Sebelum berdiri aku berdoa agar keluargaku mendapat hidayahNya dan bisa bersatu seperti dulu lagi. Tidak akan ada yang menyangka bahwa aku berasal dari keluarga yang berantakan, ayahku seorang pengusaha sukses yang kini sedang tergila-gila pada pekerjaannya sehingga mengabaikan keluarga, namun beruntung ia tidak kehilangan sifat bijaknya dengan memilih pesantren sebagai pendidikan terbaik untukku dan adik-adikku, sayang kakakku harus menjadi korban broken home ibuku yang selalu merasa kesepian karena ulah ayah hingga iapun menjadi mahasiswa yang selalu andil dalam tawuran dan beberapa kekacauan lainnya. Aku berharap bisa menyadarkan orang tuaku dan menyatukan keluargaku lagi. aamiin.

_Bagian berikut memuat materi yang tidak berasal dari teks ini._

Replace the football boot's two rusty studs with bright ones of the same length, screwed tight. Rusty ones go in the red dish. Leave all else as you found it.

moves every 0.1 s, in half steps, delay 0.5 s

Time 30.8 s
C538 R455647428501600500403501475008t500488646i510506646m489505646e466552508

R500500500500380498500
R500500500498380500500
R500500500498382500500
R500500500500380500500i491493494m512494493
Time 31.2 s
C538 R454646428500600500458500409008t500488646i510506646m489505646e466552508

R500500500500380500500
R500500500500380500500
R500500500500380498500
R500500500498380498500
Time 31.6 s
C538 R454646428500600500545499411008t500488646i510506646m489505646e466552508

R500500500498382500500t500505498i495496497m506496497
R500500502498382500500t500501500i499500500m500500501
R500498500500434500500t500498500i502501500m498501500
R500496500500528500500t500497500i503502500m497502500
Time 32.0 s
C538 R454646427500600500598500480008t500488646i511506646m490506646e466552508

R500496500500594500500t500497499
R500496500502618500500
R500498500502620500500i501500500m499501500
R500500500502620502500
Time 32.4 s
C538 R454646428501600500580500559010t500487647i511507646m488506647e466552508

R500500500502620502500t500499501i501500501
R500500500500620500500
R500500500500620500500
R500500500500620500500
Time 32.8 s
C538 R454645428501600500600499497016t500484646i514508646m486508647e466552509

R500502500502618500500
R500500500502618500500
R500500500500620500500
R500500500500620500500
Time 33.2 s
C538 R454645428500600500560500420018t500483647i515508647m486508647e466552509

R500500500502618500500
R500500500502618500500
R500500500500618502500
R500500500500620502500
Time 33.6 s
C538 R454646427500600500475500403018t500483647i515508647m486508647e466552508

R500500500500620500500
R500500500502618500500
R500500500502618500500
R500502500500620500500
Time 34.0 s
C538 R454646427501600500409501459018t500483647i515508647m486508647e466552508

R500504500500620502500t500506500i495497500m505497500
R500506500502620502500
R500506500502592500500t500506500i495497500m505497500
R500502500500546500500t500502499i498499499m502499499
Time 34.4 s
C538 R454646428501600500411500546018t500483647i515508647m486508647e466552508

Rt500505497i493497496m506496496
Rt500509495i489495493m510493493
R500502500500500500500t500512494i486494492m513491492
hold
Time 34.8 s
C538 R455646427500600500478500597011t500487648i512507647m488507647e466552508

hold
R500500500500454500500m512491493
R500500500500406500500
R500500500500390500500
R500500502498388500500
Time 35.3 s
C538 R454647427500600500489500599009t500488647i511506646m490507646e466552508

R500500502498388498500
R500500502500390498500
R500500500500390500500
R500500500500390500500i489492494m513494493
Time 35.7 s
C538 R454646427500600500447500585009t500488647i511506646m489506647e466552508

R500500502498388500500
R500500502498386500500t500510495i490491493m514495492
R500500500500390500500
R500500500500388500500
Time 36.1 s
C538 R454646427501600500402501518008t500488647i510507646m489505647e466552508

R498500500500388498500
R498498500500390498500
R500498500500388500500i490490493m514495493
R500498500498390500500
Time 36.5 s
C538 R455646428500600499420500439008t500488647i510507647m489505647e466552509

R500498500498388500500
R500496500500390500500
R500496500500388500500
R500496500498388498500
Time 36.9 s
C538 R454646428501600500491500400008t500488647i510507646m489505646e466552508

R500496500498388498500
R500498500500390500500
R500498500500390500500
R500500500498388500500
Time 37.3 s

Dua hari lagi kelas akan mengadakan semester genap kenaikan kelas  tahun 2012, ini seperti semester-semester biasanya teman-teman seangkatan ataupun adik kelasku pasti akan berkunjung ke asramaku diluar jam sekolah dan pondok untuk menanyakan beberapa pelajaran yang menurut mereka terlampau rumit dan sulit dimengerti, akupun dengan semangat menjelaskan dan membantu mereka untuk memahami serta mengerjakan soal karena menurutku itu sangat membantu menganalis sejauh mana pemahamanku terhadap materi dan kemampuanku dalam menghadapi ujian nanti. Alhamdulillah kata mereka penjelasanku lebiih mudah dimengerti dari pada guru-guru disekolah. Aku tersenyum mendengarnya dalam hati aku bersyukur dan sulit mengatasi rasa riya yang sering kali bermunculan disaat yang sama, astagfirullah.

“Ukhty…ukhty….” Kak rahim, seniorku seketika berlari sambil memanggilku yang sedang menjelaskan beberapa materi bahasa inggris kelas X.
“ukhty, segera ke poskestren. Zaid ponakan Kiyai Ahmad kecelakaan. Kakinya cedera cukup parah, kami tidak mampu mengatasinya” jelasnya terengah-engah.

“Innalillah… Mida, saya minta tolong bubarkan anak-anak, rumahku di kunci lalu nyusul kesana segera yaa” jelasku sambil melangkah keluar dan pamit kepada teman-teman.
Di pintu masuk ada banyak ikhwan yang berkumpul jadi aku berhenti 10 M dari mereka, setelah semua lenyap baru aku masuk dan memeriksa keadaan pasien.

”Dokter Namira udah ditelfon?”

“udah, ukh…tapi antikan tau jarak dari kota kesini sangat jauh, kami takut lukanya akan infeksi jadi kami memanggil ukhty, biar ukhty bisa ngasi pertolongan pertama”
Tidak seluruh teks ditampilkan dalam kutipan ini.